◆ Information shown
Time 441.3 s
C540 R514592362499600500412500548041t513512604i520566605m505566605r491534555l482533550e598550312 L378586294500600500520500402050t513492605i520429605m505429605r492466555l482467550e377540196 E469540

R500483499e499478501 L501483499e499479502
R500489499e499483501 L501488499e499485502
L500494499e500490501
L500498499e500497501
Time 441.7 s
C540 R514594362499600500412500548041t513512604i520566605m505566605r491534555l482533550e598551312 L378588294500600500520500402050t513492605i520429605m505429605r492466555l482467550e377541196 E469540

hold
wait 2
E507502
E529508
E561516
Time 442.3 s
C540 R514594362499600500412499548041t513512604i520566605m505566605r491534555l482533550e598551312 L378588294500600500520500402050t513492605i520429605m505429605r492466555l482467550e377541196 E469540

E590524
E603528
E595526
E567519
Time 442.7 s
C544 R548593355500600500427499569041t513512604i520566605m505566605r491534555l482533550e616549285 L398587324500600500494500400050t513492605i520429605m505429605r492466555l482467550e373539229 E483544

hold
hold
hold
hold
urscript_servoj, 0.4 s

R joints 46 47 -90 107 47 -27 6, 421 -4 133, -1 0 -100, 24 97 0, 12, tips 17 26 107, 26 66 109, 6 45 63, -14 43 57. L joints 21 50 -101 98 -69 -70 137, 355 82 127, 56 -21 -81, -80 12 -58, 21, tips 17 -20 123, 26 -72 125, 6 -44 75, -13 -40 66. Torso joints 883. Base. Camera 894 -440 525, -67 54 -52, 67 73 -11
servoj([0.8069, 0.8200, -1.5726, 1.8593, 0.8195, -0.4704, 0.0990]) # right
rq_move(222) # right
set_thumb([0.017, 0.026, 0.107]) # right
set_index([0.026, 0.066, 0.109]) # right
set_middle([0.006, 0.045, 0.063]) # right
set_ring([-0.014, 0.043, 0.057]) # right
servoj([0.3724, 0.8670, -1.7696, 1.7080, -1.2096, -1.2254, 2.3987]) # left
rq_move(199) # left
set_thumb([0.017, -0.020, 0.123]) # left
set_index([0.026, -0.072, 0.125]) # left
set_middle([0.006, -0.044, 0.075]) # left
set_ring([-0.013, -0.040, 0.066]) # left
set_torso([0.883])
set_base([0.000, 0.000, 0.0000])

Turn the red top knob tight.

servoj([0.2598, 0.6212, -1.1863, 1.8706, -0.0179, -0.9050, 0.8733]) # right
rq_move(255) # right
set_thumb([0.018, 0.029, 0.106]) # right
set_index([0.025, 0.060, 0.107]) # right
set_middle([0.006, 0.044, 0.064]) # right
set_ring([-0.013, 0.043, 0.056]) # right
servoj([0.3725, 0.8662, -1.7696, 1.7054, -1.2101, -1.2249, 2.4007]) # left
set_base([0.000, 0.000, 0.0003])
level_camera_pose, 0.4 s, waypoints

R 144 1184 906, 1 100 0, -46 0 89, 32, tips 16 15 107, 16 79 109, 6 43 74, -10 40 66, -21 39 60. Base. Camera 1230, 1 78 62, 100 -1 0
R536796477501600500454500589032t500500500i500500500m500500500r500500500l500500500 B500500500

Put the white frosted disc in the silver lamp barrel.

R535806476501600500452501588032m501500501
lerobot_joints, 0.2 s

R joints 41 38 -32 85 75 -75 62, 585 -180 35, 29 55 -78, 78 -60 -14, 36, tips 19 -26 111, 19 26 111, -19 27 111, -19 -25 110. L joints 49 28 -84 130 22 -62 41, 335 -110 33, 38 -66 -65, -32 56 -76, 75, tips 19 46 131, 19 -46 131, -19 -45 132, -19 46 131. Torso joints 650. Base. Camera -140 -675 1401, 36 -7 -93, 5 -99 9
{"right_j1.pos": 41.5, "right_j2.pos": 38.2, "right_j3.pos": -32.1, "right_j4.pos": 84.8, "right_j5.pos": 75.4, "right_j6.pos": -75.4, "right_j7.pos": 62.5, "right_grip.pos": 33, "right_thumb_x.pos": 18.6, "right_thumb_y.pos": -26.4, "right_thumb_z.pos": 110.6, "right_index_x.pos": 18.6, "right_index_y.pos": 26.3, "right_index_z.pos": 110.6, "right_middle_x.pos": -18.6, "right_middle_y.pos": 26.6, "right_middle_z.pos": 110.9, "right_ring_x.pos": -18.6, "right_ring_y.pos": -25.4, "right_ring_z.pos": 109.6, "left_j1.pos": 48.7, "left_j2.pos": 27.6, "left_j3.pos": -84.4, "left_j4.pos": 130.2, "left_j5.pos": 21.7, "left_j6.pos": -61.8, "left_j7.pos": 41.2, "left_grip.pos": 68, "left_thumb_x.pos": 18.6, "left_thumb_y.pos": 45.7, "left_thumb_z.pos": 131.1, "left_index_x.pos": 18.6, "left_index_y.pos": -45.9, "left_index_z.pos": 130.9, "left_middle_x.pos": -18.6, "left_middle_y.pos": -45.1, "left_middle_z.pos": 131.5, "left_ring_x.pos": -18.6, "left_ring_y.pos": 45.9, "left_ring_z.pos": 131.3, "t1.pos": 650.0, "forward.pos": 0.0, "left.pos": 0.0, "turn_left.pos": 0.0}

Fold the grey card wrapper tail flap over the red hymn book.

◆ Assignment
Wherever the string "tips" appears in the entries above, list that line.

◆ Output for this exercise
R joints 46 47 -90 107 47 -27 6, 421 -4 133, -1 0 -100, 24 97 0, 12, tips 17 26 107, 26 66 109, 6 45 63, -14 43 57. L joints 21 50 -101 98 -69 -70 137, 355 82 127, 56 -21 -81, -80 12 -58, 21, tips 17 -20 123, 26 -72 125, 6 -44 75, -13 -40 66. Torso joints 883. Base. Camera 894 -440 525, -67 54 -52, 67 73 -11
R 144 1184 906, 1 100 0, -46 0 89, 32, tips 16 15 107, 16 79 109, 6 43 74, -10 40 66, -21 39 60. Base. Camera 1230, 1 78 62, 100 -1 0
R joints 41 38 -32 85 75 -75 62, 585 -180 35, 29 55 -78, 78 -60 -14, 36, tips 19 -26 111, 19 26 111, -19 27 111, -19 -25 110. L joints 49 28 -84 130 22 -62 41, 335 -110 33, 38 -66 -65, -32 56 -76, 75, tips 19 46 131, 19 -46 131, -19 -45 132, -19 46 131. Torso joints 650. Base. Camera -140 -675 1401, 36 -7 -93, 5 -99 9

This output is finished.